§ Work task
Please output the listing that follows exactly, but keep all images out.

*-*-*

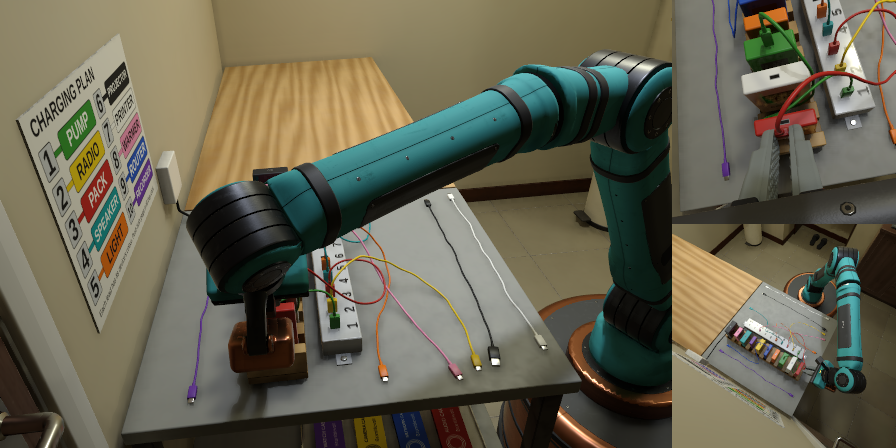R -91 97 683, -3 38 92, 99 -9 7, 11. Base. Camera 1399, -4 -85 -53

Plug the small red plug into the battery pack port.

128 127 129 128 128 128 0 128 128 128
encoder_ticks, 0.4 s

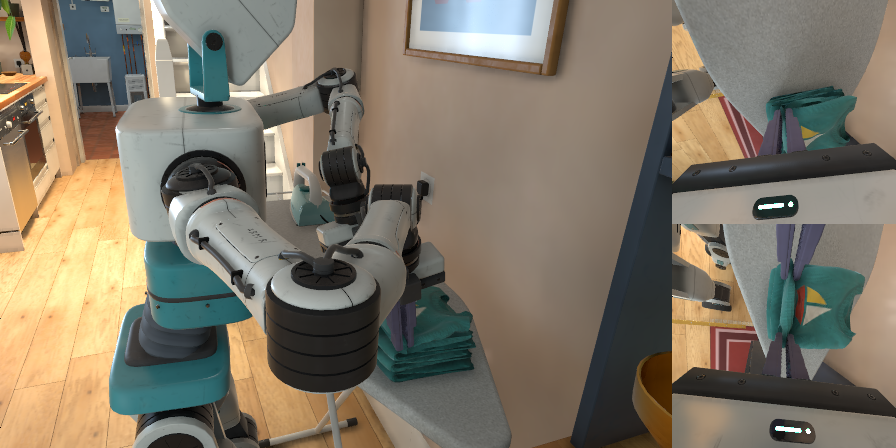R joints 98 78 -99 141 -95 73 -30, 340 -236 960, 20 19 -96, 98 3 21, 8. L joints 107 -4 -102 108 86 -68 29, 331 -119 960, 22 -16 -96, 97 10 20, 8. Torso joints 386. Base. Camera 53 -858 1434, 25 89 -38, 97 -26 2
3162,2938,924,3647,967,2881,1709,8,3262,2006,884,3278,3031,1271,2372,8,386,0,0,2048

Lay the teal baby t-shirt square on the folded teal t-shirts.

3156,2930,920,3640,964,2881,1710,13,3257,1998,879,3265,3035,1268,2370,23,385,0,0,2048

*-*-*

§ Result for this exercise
R -91 97 683, -3 38 92, 99 -9 7, 11. Base. Camera 1399, -4 -85 -53

Plug the small red plug into the battery pack port.

128 127 129 128 128 128 0 128 128 128
encoder_ticks, 0.4 s

R joints 98 78 -99 141 -95 73 -30, 340 -236 960, 20 19 -96, 98 3 21, 8. L joints 107 -4 -102 108 86 -68 29, 331 -119 960, 22 -16 -96, 97 10 20, 8. Torso joints 386. Base. Camera 53 -858 1434, 25 89 -38, 97 -26 2
3162,2938,924,3647,967,2881,1709,8,3262,2006,884,3278,3031,1271,2372,8,386,0,0,2048

Lay the teal baby t-shirt square on the folded teal t-shirts.

3156,2930,920,3640,964,2881,1710,13,3257,1998,879,3265,3035,1268,2370,23,385,0,0,2048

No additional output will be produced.